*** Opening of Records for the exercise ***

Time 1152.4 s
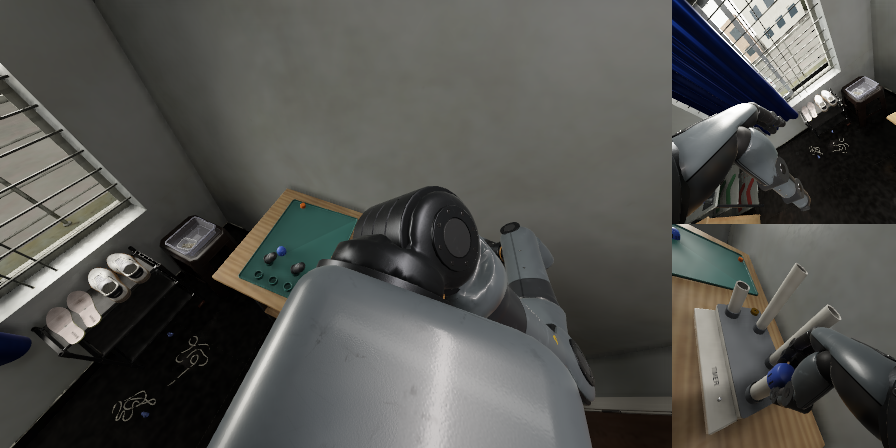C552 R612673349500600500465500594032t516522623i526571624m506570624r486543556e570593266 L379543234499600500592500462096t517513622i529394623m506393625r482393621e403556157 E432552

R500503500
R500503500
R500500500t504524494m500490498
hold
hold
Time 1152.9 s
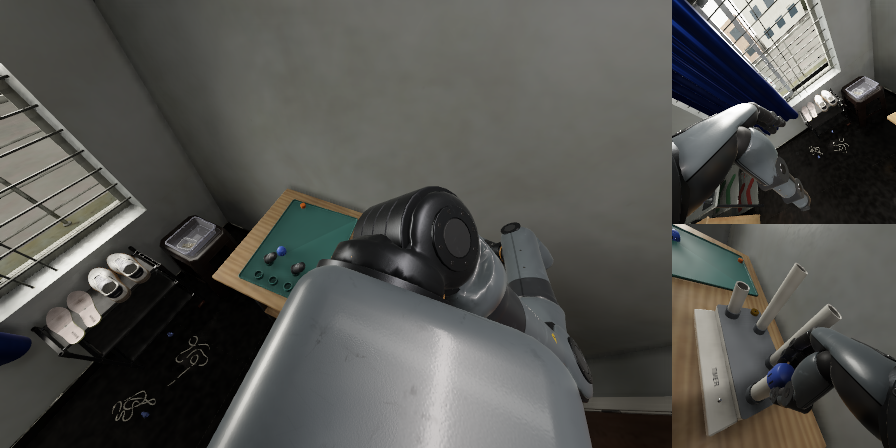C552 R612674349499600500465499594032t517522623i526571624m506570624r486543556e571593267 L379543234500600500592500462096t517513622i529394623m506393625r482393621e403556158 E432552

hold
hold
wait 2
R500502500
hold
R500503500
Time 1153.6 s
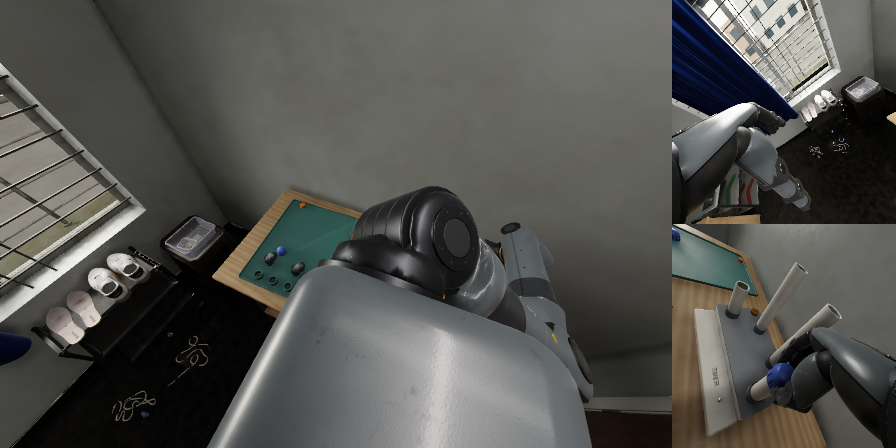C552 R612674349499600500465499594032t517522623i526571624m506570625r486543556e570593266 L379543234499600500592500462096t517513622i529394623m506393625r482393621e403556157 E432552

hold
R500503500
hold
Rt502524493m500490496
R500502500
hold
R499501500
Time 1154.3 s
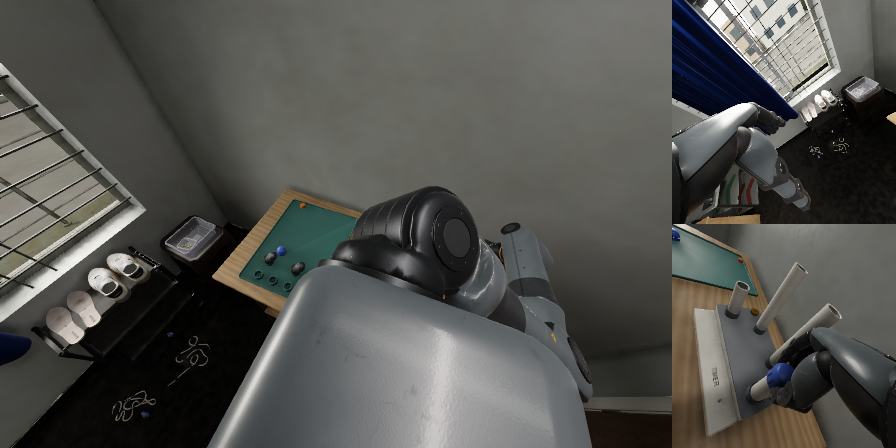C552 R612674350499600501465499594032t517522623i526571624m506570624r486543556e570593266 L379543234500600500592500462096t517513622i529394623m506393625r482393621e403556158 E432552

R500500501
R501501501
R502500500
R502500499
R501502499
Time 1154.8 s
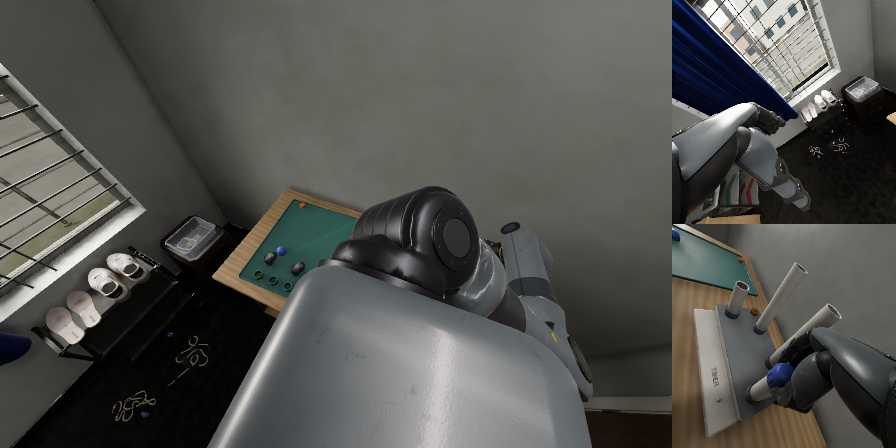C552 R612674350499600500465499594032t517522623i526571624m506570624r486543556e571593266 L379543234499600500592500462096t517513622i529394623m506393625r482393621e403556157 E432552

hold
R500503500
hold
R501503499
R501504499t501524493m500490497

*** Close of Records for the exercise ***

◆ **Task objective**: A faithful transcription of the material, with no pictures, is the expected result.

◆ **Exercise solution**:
Time 1152.4 s
C552 R612673349500600500465500594032t516522623i526571624m506570624r486543556e570593266 L379543234499600500592500462096t517513622i529394623m506393625r482393621e403556157 E432552

R500503500
R500503500
R500500500t504524494m500490498
hold
hold
Time 1152.9 s
C552 R612674349499600500465499594032t517522623i526571624m506570624r486543556e571593267 L379543234500600500592500462096t517513622i529394623m506393625r482393621e403556158 E432552

hold
hold
wait 2
R500502500
hold
R500503500
Time 1153.6 s
C552 R612674349499600500465499594032t517522623i526571624m506570625r486543556e570593266 L379543234499600500592500462096t517513622i529394623m506393625r482393621e403556157 E432552

hold
R500503500
hold
Rt502524493m500490496
R500502500
hold
R499501500
Time 1154.3 s
C552 R612674350499600501465499594032t517522623i526571624m506570624r486543556e570593266 L379543234500600500592500462096t517513622i529394623m506393625r482393621e403556158 E432552

R500500501
R501501501
R502500500
R502500499
R501502499
Time 1154.8 s
C552 R612674350499600500465499594032t517522623i526571624m506570624r486543556e571593266 L379543234499600500592500462096t517513622i529394623m506393625r482393621e403556157 E432552

hold
R500503500
hold
R501503499
R501504499t501524493m500490497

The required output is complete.